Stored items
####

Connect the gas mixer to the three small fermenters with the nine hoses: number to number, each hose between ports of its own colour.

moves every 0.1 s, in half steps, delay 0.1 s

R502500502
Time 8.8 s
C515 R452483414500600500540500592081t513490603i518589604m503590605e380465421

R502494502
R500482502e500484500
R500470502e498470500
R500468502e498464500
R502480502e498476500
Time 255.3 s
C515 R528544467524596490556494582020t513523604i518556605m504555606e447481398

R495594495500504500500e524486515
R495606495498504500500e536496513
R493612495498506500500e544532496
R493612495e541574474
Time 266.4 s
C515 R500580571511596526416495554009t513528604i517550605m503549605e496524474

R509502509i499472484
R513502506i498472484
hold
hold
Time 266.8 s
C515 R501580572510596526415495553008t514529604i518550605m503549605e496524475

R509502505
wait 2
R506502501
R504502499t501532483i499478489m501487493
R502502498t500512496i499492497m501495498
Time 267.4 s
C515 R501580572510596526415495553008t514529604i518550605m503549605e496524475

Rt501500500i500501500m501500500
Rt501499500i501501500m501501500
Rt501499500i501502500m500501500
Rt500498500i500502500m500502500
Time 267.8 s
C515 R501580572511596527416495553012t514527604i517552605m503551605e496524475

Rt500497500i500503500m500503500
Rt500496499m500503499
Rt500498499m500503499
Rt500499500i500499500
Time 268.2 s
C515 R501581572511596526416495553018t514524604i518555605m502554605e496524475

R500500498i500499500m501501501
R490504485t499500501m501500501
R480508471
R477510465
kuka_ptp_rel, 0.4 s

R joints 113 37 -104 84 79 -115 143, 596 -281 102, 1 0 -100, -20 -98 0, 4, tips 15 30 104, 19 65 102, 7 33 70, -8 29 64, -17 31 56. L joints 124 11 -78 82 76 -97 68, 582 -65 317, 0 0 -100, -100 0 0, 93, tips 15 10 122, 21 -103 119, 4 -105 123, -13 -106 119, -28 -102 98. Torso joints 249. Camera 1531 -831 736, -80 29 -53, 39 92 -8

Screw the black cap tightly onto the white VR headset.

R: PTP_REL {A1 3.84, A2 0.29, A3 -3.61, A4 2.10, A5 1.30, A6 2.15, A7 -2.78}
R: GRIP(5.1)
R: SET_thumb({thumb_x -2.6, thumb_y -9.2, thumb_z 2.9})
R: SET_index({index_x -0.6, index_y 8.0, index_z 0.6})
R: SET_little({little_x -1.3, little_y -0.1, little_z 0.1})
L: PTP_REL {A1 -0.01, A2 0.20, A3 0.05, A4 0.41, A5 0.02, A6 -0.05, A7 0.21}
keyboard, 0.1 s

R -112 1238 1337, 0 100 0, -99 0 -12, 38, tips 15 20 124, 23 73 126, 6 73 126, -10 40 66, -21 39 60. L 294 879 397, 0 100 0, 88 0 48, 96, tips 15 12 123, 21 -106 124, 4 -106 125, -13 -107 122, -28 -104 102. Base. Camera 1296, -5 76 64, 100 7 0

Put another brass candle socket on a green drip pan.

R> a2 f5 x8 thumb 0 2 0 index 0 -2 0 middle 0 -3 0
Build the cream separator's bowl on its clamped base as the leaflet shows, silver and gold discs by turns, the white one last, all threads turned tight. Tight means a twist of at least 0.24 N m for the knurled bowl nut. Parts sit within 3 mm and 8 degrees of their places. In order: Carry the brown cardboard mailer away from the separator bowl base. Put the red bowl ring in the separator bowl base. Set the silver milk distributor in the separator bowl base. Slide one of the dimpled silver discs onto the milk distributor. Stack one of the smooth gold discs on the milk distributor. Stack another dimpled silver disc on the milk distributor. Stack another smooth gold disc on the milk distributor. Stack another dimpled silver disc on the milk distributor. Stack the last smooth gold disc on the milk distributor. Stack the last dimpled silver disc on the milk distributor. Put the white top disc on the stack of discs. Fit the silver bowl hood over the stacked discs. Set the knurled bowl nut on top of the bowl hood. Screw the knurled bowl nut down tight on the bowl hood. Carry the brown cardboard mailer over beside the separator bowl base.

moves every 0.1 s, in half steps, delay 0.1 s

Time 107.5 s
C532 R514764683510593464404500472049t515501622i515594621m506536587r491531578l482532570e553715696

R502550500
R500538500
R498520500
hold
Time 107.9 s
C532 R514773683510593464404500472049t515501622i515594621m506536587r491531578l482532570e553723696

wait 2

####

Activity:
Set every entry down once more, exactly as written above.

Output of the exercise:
Connect the gas mixer to the three small fermenters with the nine hoses: number to number, each hose between ports of its own colour.

moves every 0.1 s, in half steps, delay 0.1 s

R502500502
Time 8.8 s
C515 R452483414500600500540500592081t513490603i518589604m503590605e380465421

R502494502
R500482502e500484500
R500470502e498470500
R500468502e498464500
R502480502e498476500
Time 255.3 s
C515 R528544467524596490556494582020t513523604i518556605m504555606e447481398

R495594495500504500500e524486515
R495606495498504500500e536496513
R493612495498506500500e544532496
R493612495e541574474
Time 266.4 s
C515 R500580571511596526416495554009t513528604i517550605m503549605e496524474

R509502509i499472484
R513502506i498472484
hold
hold
Time 266.8 s
C515 R501580572510596526415495553008t514529604i518550605m503549605e496524475

R509502505
wait 2
R506502501
R504502499t501532483i499478489m501487493
R502502498t500512496i499492497m501495498
Time 267.4 s
C515 R501580572510596526415495553008t514529604i518550605m503549605e496524475

Rt501500500i500501500m501500500
Rt501499500i501501500m501501500
Rt501499500i501502500m500501500
Rt500498500i500502500m500502500
Time 267.8 s
C515 R501580572511596527416495553012t514527604i517552605m503551605e496524475

Rt500497500i500503500m500503500
Rt500496499m500503499
Rt500498499m500503499
Rt500499500i500499500
Time 268.2 s
C515 R501581572511596526416495553018t514524604i518555605m502554605e496524475

R500500498i500499500m501501501
R490504485t499500501m501500501
R480508471
R477510465
kuka_ptp_rel, 0.4 s

R joints 113 37 -104 84 79 -115 143, 596 -281 102, 1 0 -100, -20 -98 0, 4, tips 15 30 104, 19 65 102, 7 33 70, -8 29 64, -17 31 56. L joints 124 11 -78 82 76 -97 68, 582 -65 317, 0 0 -100, -100 0 0, 93, tips 15 10 122, 21 -103 119, 4 -105 123, -13 -106 119, -28 -102 98. Torso joints 249. Camera 1531 -831 736, -80 29 -53, 39 92 -8

Screw the black cap tightly onto the white VR headset.

R: PTP_REL {A1 3.84, A2 0.29, A3 -3.61, A4 2.10, A5 1.30, A6 2.15, A7 -2.78}
R: GRIP(5.1)
R: SET_thumb({thumb_x -2.6, thumb_y -9.2, thumb_z 2.9})
R: SET_index({index_x -0.6, index_y 8.0, index_z 0.6})
R: SET_little({little_x -1.3, little_y -0.1, little_z 0.1})
L: PTP_REL {A1 -0.01, A2 0.20, A3 0.05, A4 0.41, A5 0.02, A6 -0.05, A7 0.21}
keyboard, 0.1 s

R -112 1238 1337, 0 100 0, -99 0 -12, 38, tips 15 20 124, 23 73 126, 6 73 126, -10 40 66, -21 39 60. L 294 879 397, 0 100 0, 88 0 48, 96, tips 15 12 123, 21 -106 124, 4 -106 125, -13 -107 122, -28 -104 102. Base. Camera 1296, -5 76 64, 100 7 0

Put another brass candle socket on a green drip pan.

R> a2 f5 x8 thumb 0 2 0 index 0 -2 0 middle 0 -3 0
Build the cream separator's bowl on its clamped base as the leaflet shows, silver and gold discs by turns, the white one last, all threads turned tight. Tight means a twist of at least 0.24 N m for the knurled bowl nut. Parts sit within 3 mm and 8 degrees of their places. In order: Carry the brown cardboard mailer away from the separator bowl base. Put the red bowl ring in the separator bowl base. Set the silver milk distributor in the separator bowl base. Slide one of the dimpled silver discs onto the milk distributor. Stack one of the smooth gold discs on the milk distributor. Stack another dimpled silver disc on the milk distributor. Stack another smooth gold disc on the milk distributor. Stack another dimpled silver disc on the milk distributor. Stack the last smooth gold disc on the milk distributor. Stack the last dimpled silver disc on the milk distributor. Put the white top disc on the stack of discs. Fit the silver bowl hood over the stacked discs. Set the knurled bowl nut on top of the bowl hood. Screw the knurled bowl nut down tight on the bowl hood. Carry the brown cardboard mailer over beside the separator bowl base.

moves every 0.1 s, in half steps, delay 0.1 s

Time 107.5 s
C532 R514764683510593464404500472049t515501622i515594621m506536587r491531578l482532570e553715696

R502550500
R500538500
R498520500
hold
Time 107.9 s
C532 R514773683510593464404500472049t515501622i515594621m506536587r491531578l482532570e553723696

wait 2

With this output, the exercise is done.